The influence of “memory for pleasure” might explain some interesting cross-cultural differences in eating. Much has been made of the “French Paradox”, also known as the “how come the French don’t get fat even though their food is delicious and rich” puzzle. The French, it turns out, are far more focused on food pleasure than say diners in the USA [5] whose concerns are less about pleasure and more about the food’s health consequences. It is this focus on pleasure that underlies the satisfaction shown by French diners with smaller portions and the lack of a need to search for food pleasures – snacks - between meals.
So, from a weight control point of view, the message is simple. Distracting yourself from food pleasures – either via TV or via eating unpalatable food – is likely to leave you searching for the pleasure you have missed or can’t recall.

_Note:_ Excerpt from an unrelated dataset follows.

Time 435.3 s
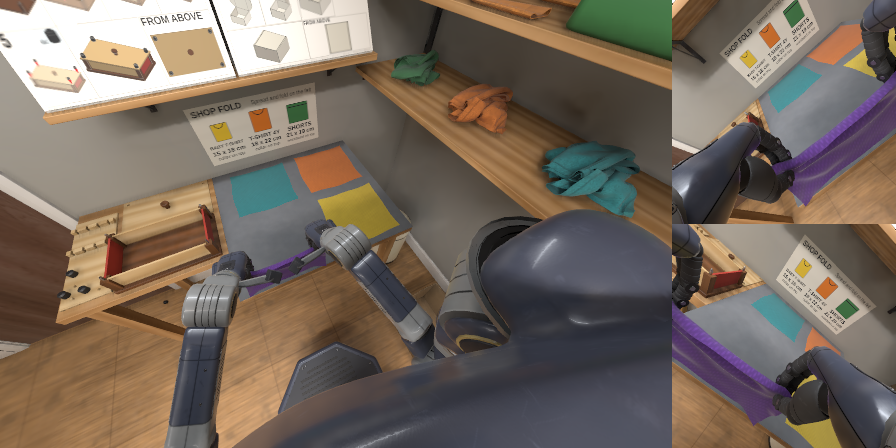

1. Rozin, P., et al., (1998) What causes humans to begin and end a meal? A role for memory for what has been eaten, as evidenced by a study of mulitple meal eating in amnesic patients. Psychological Science, 9, 392-396.
2. Shimizu, M. and B. Wansink (2011) Watching food-related television increases caloric intake in restrained eaters. Appetite, 57, 661-664.
3. Mittal, D., et al., (2010) Snacking While Watching TV Impairs Food Recall and Promotes Food Intake on a Later TV Free Test Meal. Applied Cognitive Psychology, 25, 871–877.
4. Higgs, S. and J.E. Donohoe (2011) Focusing on food during lunch enhances lunch memory and decreases later snack intake. Appetite, 57, 202-206.
5. Rozin, P. (1999) Food is fundamental, fun, frigtening, and far-reaching. Social Research, 66, 9-30.